For all of these potential tests, the detection technology is crucial, as circulating cell-free DNA is found at extremely low levels in the blood, making the nested PCR approach with pre-amplification a requirement. However, in order to further increase sensitivity and potentially multiplexing capabilities, the researchers are testing droplet-based digital PCR from RainDance Technologies to measure absolute copy number of the differentially methylated genes.
"I would say that eventually [the test] is going to be some sort of a droplet-based, chip-based type of kit," Akirav said.
He noted that next-generation sequencing would also be a feasible approach, but that technology is still too expensive for a non-profit organization like Winthrop-University Hospital to use, although the price is rapidly dropping.
"Being a basic research lab operating on philanthropic support, we do have a limited budget, and even the [droplet-based] PCR, which we are using right now for other studies, is not the cheapest, but it's still about $30 an assay," Akirav said. "Once you go to NGS, the cost starts climbing quite a bit. Probably, if we were a biotech with more resources at our disposal, this is something we'd be looking at."
But even a digital PCR test would be a much cheaper way to diagnose patients than, for instance, MRI, which can cost thousands of dollars per patient, he noted.

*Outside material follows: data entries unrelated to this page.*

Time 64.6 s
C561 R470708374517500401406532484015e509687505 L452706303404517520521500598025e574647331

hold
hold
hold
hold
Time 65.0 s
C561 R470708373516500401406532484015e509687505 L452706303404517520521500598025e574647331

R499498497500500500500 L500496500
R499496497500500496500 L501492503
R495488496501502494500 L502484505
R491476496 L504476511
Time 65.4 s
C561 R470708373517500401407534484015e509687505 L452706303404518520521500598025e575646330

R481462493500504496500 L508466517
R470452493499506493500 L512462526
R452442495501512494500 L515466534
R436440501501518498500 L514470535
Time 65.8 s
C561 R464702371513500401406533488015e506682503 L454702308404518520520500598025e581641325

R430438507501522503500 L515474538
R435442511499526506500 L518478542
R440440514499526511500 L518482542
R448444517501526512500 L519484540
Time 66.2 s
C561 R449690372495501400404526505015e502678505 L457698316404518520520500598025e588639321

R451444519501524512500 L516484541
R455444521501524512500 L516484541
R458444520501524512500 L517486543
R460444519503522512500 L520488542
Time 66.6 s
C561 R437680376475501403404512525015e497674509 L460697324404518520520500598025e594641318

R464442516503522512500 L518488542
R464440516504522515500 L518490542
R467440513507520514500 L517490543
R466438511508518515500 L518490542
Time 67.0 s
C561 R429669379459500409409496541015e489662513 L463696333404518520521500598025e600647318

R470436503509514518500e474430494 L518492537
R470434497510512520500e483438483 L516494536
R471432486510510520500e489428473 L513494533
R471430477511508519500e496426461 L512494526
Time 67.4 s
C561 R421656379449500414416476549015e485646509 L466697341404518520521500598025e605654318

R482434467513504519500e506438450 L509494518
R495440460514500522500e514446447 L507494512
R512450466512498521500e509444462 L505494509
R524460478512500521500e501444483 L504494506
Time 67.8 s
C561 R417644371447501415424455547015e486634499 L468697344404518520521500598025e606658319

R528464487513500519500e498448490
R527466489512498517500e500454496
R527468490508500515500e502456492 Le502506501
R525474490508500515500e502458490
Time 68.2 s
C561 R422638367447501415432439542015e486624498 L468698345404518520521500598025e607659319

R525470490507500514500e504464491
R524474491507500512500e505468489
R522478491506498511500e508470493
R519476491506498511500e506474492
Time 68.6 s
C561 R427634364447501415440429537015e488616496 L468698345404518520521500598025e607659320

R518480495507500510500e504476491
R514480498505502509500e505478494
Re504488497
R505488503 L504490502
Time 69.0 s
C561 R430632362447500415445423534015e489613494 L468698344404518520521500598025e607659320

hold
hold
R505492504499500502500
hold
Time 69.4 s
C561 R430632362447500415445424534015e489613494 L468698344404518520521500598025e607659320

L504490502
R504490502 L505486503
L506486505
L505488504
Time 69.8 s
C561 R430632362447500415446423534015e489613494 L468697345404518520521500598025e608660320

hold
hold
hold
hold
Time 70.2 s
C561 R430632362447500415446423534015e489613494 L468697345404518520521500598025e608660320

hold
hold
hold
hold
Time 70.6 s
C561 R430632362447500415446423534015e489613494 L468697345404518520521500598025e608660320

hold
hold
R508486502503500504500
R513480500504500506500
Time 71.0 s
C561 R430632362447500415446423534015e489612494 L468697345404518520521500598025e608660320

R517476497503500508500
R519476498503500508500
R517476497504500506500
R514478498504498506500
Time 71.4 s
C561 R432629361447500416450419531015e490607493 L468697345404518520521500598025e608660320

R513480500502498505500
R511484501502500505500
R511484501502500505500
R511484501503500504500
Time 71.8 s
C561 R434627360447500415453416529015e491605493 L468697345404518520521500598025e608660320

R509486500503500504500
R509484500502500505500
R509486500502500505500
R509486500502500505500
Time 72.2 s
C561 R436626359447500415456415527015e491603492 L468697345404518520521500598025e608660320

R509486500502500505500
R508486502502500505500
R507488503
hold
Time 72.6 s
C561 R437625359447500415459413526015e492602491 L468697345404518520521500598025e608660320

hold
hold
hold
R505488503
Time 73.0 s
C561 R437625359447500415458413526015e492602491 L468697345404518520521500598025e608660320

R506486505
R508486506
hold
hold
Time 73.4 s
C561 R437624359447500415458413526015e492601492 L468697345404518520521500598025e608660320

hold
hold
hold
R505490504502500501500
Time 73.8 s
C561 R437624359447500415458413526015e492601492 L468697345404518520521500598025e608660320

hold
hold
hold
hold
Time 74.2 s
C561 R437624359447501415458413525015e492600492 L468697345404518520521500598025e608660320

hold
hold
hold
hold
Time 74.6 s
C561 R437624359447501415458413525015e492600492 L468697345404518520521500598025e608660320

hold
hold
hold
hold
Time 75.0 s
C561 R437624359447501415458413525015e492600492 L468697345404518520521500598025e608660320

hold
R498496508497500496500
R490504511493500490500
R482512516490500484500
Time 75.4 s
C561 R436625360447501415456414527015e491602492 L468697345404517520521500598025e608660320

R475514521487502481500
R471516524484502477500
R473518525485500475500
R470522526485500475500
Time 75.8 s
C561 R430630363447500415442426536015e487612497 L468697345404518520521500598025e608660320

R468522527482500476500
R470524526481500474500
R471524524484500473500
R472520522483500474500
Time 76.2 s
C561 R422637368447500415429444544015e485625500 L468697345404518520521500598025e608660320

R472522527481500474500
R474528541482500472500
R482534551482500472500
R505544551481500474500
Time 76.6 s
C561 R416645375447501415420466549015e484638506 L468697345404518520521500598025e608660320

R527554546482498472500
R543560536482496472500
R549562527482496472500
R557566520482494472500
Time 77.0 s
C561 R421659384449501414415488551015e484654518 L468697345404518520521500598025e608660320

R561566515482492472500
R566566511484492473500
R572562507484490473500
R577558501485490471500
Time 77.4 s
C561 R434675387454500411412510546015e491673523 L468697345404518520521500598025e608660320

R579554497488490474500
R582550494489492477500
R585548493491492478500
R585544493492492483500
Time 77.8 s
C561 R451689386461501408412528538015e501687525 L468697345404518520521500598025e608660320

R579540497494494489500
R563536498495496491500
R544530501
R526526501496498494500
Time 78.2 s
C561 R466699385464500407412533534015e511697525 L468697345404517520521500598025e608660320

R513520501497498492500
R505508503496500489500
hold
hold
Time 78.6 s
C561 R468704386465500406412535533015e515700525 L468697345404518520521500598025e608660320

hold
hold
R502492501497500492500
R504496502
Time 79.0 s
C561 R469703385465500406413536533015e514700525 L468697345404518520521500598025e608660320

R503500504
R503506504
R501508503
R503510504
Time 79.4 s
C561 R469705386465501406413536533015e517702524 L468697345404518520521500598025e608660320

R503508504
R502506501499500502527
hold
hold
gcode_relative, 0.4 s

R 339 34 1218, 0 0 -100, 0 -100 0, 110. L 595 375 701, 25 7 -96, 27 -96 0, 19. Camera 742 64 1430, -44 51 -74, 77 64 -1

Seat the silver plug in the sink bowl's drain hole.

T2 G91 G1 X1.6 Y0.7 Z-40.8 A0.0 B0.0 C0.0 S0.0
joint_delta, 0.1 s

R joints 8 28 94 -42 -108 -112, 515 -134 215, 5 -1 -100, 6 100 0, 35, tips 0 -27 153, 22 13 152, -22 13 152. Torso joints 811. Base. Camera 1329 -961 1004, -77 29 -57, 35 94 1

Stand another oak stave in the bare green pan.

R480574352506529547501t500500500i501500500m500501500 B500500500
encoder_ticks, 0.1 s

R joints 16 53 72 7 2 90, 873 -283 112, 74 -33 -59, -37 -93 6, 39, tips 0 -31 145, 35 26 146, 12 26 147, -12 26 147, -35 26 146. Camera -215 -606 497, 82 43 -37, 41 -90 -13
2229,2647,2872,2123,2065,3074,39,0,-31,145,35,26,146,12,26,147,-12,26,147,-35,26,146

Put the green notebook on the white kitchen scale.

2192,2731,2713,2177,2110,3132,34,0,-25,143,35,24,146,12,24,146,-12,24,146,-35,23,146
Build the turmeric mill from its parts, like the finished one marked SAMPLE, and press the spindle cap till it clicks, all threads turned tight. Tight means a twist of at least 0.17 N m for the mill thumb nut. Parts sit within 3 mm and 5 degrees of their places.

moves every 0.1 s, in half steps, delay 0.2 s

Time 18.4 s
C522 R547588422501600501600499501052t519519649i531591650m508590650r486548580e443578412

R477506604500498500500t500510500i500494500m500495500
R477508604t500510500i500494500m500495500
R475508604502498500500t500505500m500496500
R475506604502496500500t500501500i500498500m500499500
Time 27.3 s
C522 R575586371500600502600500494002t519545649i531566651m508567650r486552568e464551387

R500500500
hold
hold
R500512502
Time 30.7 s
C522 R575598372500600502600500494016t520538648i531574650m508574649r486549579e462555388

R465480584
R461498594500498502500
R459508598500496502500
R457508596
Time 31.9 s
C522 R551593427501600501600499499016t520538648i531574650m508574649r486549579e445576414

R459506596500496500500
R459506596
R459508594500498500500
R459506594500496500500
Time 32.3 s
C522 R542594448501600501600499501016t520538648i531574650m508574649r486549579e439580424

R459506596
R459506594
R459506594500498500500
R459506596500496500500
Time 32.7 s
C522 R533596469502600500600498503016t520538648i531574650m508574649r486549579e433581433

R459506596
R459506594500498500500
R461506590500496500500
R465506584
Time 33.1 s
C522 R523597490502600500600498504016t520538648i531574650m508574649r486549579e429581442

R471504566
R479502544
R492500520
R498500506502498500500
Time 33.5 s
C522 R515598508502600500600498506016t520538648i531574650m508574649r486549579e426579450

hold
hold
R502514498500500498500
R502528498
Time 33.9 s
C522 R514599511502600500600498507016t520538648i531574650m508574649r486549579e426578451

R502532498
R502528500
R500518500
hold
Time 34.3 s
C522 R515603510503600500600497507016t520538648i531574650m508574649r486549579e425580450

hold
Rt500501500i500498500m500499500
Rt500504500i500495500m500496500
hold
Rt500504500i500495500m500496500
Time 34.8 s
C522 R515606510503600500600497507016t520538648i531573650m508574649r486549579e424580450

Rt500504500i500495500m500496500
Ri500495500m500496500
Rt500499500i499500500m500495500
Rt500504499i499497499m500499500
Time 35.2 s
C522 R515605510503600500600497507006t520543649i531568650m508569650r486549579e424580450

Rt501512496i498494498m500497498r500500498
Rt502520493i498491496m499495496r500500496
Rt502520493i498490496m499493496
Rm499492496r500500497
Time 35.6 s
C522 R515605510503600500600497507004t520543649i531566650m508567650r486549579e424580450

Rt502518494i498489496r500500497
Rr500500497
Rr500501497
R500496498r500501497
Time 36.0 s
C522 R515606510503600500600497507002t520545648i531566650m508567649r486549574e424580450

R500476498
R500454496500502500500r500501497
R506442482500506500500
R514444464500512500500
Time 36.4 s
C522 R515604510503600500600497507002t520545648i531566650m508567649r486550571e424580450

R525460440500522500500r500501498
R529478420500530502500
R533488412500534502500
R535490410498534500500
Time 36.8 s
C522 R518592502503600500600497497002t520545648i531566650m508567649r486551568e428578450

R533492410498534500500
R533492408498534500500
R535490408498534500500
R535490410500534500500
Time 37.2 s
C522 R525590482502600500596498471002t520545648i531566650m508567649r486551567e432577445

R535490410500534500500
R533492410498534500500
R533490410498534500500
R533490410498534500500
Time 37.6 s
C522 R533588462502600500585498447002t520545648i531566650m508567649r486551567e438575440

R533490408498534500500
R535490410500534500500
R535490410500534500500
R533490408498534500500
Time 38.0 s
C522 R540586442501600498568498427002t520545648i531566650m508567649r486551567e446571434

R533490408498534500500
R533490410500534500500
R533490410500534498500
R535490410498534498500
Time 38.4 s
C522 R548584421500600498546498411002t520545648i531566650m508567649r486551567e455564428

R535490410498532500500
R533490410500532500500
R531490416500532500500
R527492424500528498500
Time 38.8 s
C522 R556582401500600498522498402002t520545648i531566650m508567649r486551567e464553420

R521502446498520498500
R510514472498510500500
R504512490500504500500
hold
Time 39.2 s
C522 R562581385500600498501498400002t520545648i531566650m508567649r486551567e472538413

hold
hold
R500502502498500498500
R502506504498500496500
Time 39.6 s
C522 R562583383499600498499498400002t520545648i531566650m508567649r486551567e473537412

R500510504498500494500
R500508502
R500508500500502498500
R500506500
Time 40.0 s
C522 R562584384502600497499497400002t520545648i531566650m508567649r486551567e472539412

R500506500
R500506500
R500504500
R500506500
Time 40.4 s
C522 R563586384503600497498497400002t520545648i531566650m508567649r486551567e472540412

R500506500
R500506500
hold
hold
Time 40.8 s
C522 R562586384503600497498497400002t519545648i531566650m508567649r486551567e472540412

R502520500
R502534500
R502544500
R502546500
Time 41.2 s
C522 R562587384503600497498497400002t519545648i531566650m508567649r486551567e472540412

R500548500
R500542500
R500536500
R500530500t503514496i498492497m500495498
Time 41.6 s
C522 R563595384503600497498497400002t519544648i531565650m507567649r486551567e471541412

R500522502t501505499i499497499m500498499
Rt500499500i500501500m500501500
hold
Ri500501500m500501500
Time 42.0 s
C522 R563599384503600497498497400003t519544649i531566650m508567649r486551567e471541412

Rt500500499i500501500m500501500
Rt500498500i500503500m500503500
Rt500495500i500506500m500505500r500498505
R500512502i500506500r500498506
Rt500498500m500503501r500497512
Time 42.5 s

Winthrop-University Hospital has filed for a patent on behalf of the researchers covering the differentially methylated MOG biomarker, and Akirav said he would be happy to have a biotech firm license the IP and pump more resources into test development. Akirav and Winthrop have some experience in this regard, having previously licensed a PCR assay for identifying beta cell death in type 1 diabetes patients to biotech firm Islet Sciences
Further down the road, Akirav and colleagues plan to pursue a similar approach in patients with other neurodegenerative diseases such as Parkinson's and Alzheimer's.
"We are now testing it in Parkinson's disease in dopamine-producing neurons," Akirav said. "We've identified some signatures in these cells, and that would be really great. If you can diagnose this disease before the tremors start, it's a completely different ballgame with these patients."